Nun da er wieder bei mir ist, hat er drei Ecken,
mindestens, und ist reif für die Kleiderkammer.
Er ist mein Gewitterhut, doch man sieht es
ihm nicht an, bis auf die volkstümlichen Ecken.
Gräberfeld
Hast du gewonnen,
wirst du sie wieder
und wieder kämpfen,
die Siege noch einmal,
die du überlebtest –
du lebst und dieses
Gefühl dauert an,
dein Leben lang,
der Sieg, die Fanfaren –
wärest du gefallen,
könntest du sie nicht
hören, könntest nicht
die Flaggen sehen
am Meer der Kreuze,
die bedeuten: Hier
und hier ist’s gewesen,
hier liegen die Zeugen.,
die Köpfe und Glieder,
das geronnene Blut –
ja, gewonnen, gewonnen.
Wo bleibt Nietzsche
War es vor über hundert Jahren anders,
als Nietzsche in Genua den geschundenen
Klepper umarmte, ein leidendes Wesen, wie er,
du oder ich?
Wo bleibt heute ein Nietzsche oder Jedermann,
der die Kinder umarmt im Zeltdorf
an irgendeiner Küste, vielleicht einer Insel,
wo Dreck liegt und es Dreck zu essen gibt?

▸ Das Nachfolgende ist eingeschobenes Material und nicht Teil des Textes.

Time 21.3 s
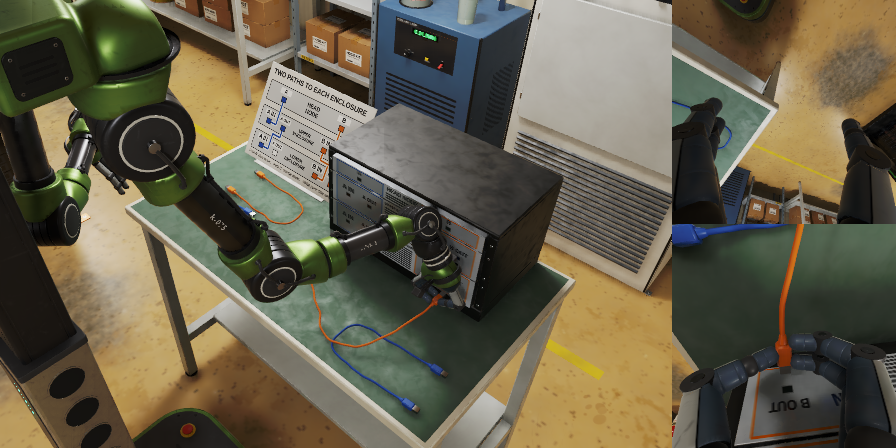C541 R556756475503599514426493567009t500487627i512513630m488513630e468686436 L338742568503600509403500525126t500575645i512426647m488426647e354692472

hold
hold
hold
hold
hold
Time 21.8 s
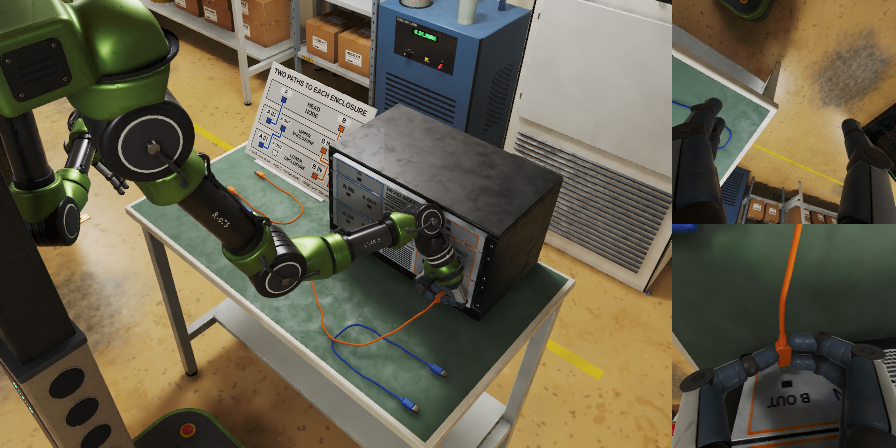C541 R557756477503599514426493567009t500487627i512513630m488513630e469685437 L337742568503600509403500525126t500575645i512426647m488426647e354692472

Geschundene, ausgemergelte, leeräugige Wesen
treiben tot in Flüssen reicher Städte,
sammeln Abfall aus Tonnen und von der Straße,
wo sie auch schlafen.
Wo bleibt ein Nietzsche und zeigt seinen Schmerz,
ein öffentlich Irrer, ein philosophischer Clown,
einer ganz anders als du und ich, der um
Klapperdürre weint und schreit, und um uns?
Kurzes Jahr
Dies ist das Jahr,
in dem der fünfte Monat ausfiel
und zum zweiten Februar wurde.
Nur der Schnee blieb aus,
als der Regen auf die Dächer trommelte
und der Sturm uns den Marsch blies.
Nun, im Mai, dachten wir
an den einstmals schönen Monat,
in dem die Liebe und die Kirschen blühten,
wo heute harte Äste im Grase liegen.
Der Rest des Jahres ist unbekannt
und vielleicht kurz.
Ich denke, es sucht sich seinen Weg
durch dunkle Tage, an denen
kein Kalender gilt –
es gilt bald eine neue Währung.
Politische Gedichte
Ich schreibe keine politischen Gedichte,
weil die Wahrheit nicht geduldet wird
und auch nicht die Suche danach –
es darf nur Reklametexte geben für
Mittel, mit denen weißgewaschen wird,
denn saubere Hemden, ganz in Weiß,
wie es heißt, sind aller Leute Ideal.
Mir ist das egal, meine Hemden sind blau
wie die Hosen aus Zwirn, sie bedeuten
Arbeit, auch für das Hirn. Schuld und
Unschuld, sie gelten nicht mehr.
Die Tribunale und großen Sprüche sind
nur schändlich Theater. Sei still,
schreib’s mit: Keine Wahrheit im Licht.
Hinauffahrt
Heute ist der Tag für Väter –
das Kind kam zur Visite.
Ein paar Tage dauerte der Besuch,
aber jetzt ist es genug.
Es wird hinaufgefahren –
ein Blick zurück, keiner hat´s bemerkt.
Aber Vater wartet mit Wein und Feigen
(oder wird dort oben nicht gespeist?).
Nun sind alle in der Höh´ vereint –
was wird aus uns Gottlosen werden?
Zwei Quintette
Wenn du nichts mehr wissen möchtest
und dir die Ohren zuhältst
und das Gedächtnis verschließt
und in der Zeitung immer dasselbe liest,
auch wenn die Texte sich ändern,
dann ist nach zu vielen Jahren eine Schallmauer erreicht,
die durchbrochen werden muss,
bevor der Schleudersitz ausgelöst wird
und du in die tosende, tobende Realität fliegst
und dem furchtbaren Aufschlag entgegensiehst.
.
Offensichtlicher Vergleich
Die Hummeln, Bienen und Wespen fliegen
und tun ihre Arbeit den Tag lang,
wie die anderen Insekten, beobachtet von
den Vögeln, vor allem den Amseln und Finken,
die auf ihren Zweigen wippend lauern
bis zum nächsten Aufschwung und Niederstoßen
auf die Fliegen und Mücken –
diese Geschwader im Überlebenskampf
sind mehr als die fliegenden Tornados und anderen
Jäger unter den Wolken und darin,
die nichts finden und sammeln, die immer wieder
töten üben, aber sich nicht nähren,
sondern unseren Reichtum verbrauchen,
so lange er noch vorhanden ist
unter dem Summen und Gröhlen der Motoren.